Digital Game-Based Learning Design to Facilitate the Development of Complex Problem-Solving Competencies in Interdisciplinary STEM
Department of Education
STARS School Program
OU Research Cabinet
NC State University
Yu (Bryan) Guo
Recent years witnessed a plethora of task forces all around the world that were set out to identify the educational competencies for 21st century workforce and the gaps in current educational systems that inhibit promotion of these competencies (e.g., Asia Pacific Economic Cooperation; International Commission on Education for the 21st Century, Partnership for 21st Century Skills, Coalition of the Assessment & Teaching of 21st Century Skills). These efforts resulted with hundreds of descriptors of the skill set, including life skills, workforce skills, interpersonal skills, digital literacy skills, and noncognitive skills. Nevertheless, complex problem solving is consistently identified as one of the most important 21st century competencies. Furthermore, all of these workforces highlight the importance of aligning classroom learning with the requirements of the real work environments, especially in science, technology, engineering, and mathematics (STEM) domains. These findings are consistent with the findings of similar international efforts.
Associated with these efforts has been the discussion over the educative merits of digital game-based learning environments for effectively cultivating 21st century skills. Proponents of game-based learning especially highlighted the unique affordances of massively multiplayer online games (MMOGs), arguing that these affordances can be leveraged to serve as a situated learning environment to effectively facilitate complex problem-solving skill acquisition. However, there is a paucity of empirical evidence to support these claims. The potential of digital game-based learning is unrealized due to lack of empirically-validated design frameworks that are built on students’ cognitive and affective outcomes in relation to the 21st century skills, especially in the area of complex problem-solving skills. Due to the unique affordances of the medium, little is known as to how to design effective educational MMOGs and how to effectively integrate digital game-based learning in K-12 curriculum to promote the 21st century skill development.

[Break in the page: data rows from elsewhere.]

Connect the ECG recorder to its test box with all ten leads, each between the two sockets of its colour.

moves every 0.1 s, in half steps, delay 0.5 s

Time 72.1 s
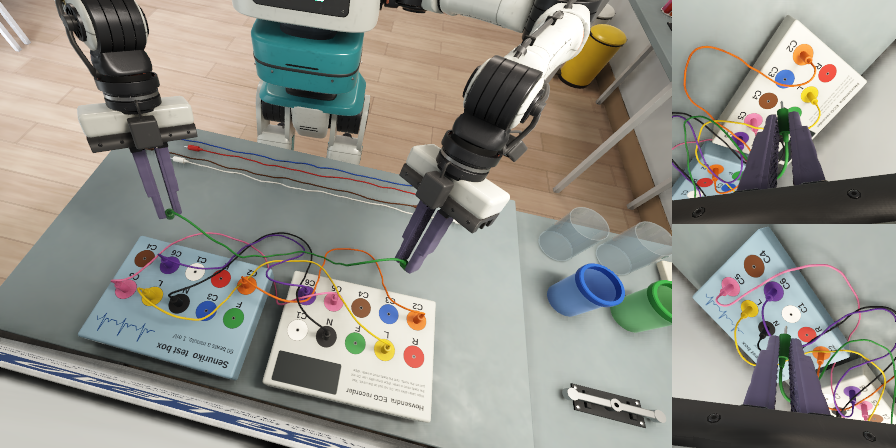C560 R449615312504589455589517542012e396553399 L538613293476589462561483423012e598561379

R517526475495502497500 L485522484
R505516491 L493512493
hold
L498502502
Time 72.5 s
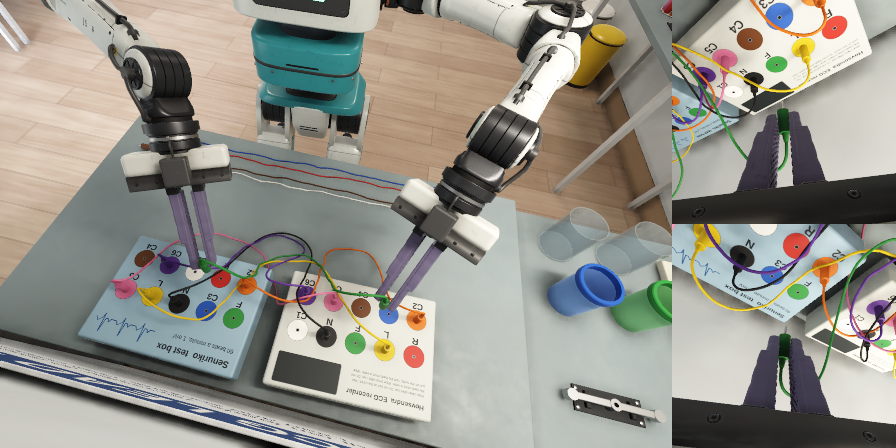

In order to address this gap, this project includes an extensive design-based research study that investigated high-school students’ cognitive and affective learning outcomes related to 21st century skills during digital game-based learning. More specifically, our investigations focused on complex problem solving, motivation, engagement, digital literacy, and interdisciplinary STEM-related learning outcomes in the context of an educational MMOGs, namely McLarin’s Adventures.